The Government should have drawn up a list of essential workers and banned anyone else.  I still can’t believe they haven’t done that.  We are not “all in this together” if some are being given preferential treatment.  I understand the economic arguments but it’s no good having a strong economy if a quarter of its consumers are dead.

So while Mr Hanocock feels he’s been “very clear on this” he absolutely has not and IMHO this needs to change.



Covid-19: discrimination

My parents are 80 years old.  They were poor as children and both left school at 15 without much of an education.  They are not au fait with technology and struggle just to use their cordless phone – they don’t have a tablet or the internet.

My Mum is severely disabled and my Dad has mobility issues and mild dementia.  They both wear hearing aids so even speaking on the phone can be challenging.

Most of the information regarding the pandemic is being made available online.  From important new laws, to Government recommendations on social distancing, to whether or not their recycling is being collected as usual.  They have access to NONE of it.

Each day, the British Government do a televised daily briefing.  The Scottish briefing is signed for the deaf.  The English briefing is not.  Apparently, deaf people don’t need to know what’s happening.

There are NO home delivery slots available for groceries for the next 3 weeks (shame on you if you have booked a slot but are under 70 and healthy), forcing the very old, the disabled and the chronically sick onto the street for food.  I don’t know if you’ve ever gone round a supermarket on a mobility scooter or in a wheelchair, but 80% of the items on the shelves are inaccessible.  You can only reach the food on the shelves at eye level, so often have to ask others to pass you stuff.  But of course, we are social distancing and this can currently not happen.  How, then, are these vulnerable people supposed to shop?  Or get through a checkout when the operator is behind a screen?  (which obviously they have to be, I’m just pointing out the situation from a disabled person’s perspective).

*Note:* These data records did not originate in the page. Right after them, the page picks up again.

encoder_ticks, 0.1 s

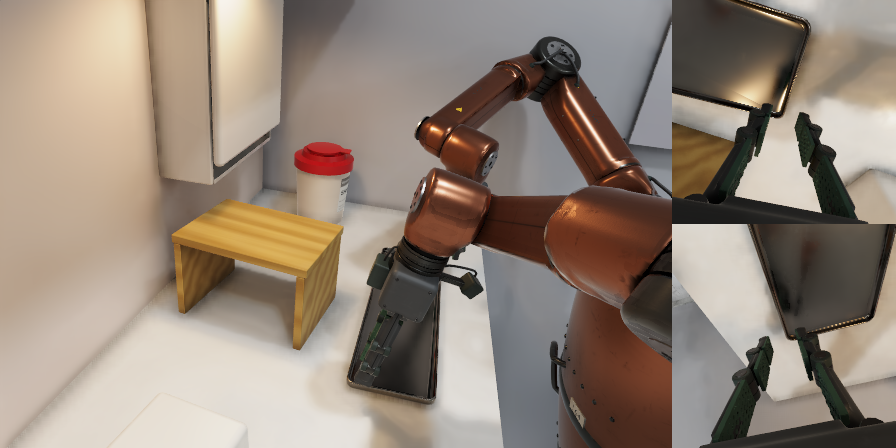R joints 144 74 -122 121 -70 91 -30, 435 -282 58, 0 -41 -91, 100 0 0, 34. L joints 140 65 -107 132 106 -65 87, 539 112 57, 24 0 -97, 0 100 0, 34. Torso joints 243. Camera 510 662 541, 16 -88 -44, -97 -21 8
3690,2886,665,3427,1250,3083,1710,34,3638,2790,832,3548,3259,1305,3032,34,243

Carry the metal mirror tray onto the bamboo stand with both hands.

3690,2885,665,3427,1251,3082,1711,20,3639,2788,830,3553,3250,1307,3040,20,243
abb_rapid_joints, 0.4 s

I’ve lived for nearly 20 years in a tiny hamlet in the Lake District.  I’ve spent the week dealing with a very poorly 80 year old parent, so forgot to put my mobility scooter on charge.  I need to be strict with social distancing, as I am caring for very ill parents, so am taking my daily exercise on the edge of my village (I can only walk short distances on the flat).  Normally I’d go out on my mobility scooter, but as the battery was dead I drove ¼ mile to the edge of the village in order to get fresh air and walk my little dog (the only companion I have as I live alone).  I was hollered at by a neighbour for making an unnecessary journey.

My genetic disease, and brain injury, aren’t going to suddenly disappear because there is a pandemic.  I may not be able to live exactly by the rules all of the time because I am not healthy or fit.  Does that mean I should be verbally attacked in the street?

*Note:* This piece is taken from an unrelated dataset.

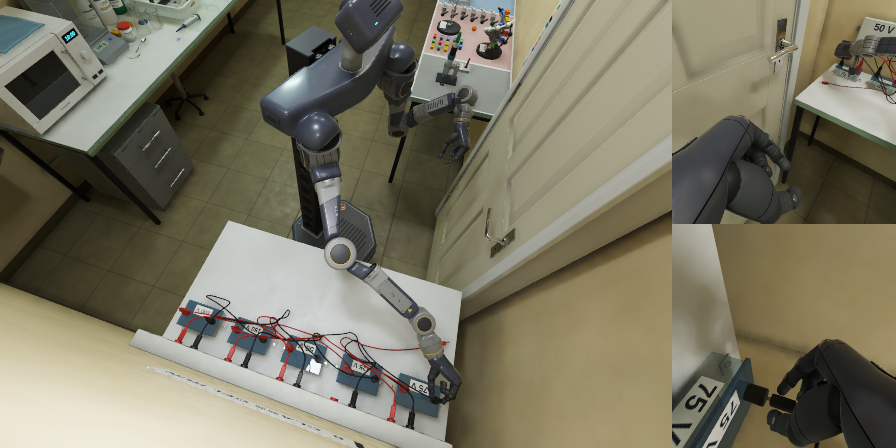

We are only 10 days into lockdown and already neighbours are becoming vigilantes.  It reminds me of the Jews in the war who were turned on by their communities and dobbed in by neighbours they’d known all their lives.

It’s already becoming dog eat dog.

Some people think they’re being good neighbours by offering to shop and help the vulnerable in their communities.  And while this is admirable, these people didn’t get sick or old or disabled last week.  They have struggled and lived in isolation for years, while you have busily gone about your life and ignored them.  And when the pandemic is over, you will ignore them again.

We are not a “community”.  We are the sick and the healthy.  The young and the old.  The able-bodied and the non-able-bodied.  We live totally separate lives and none more so than now.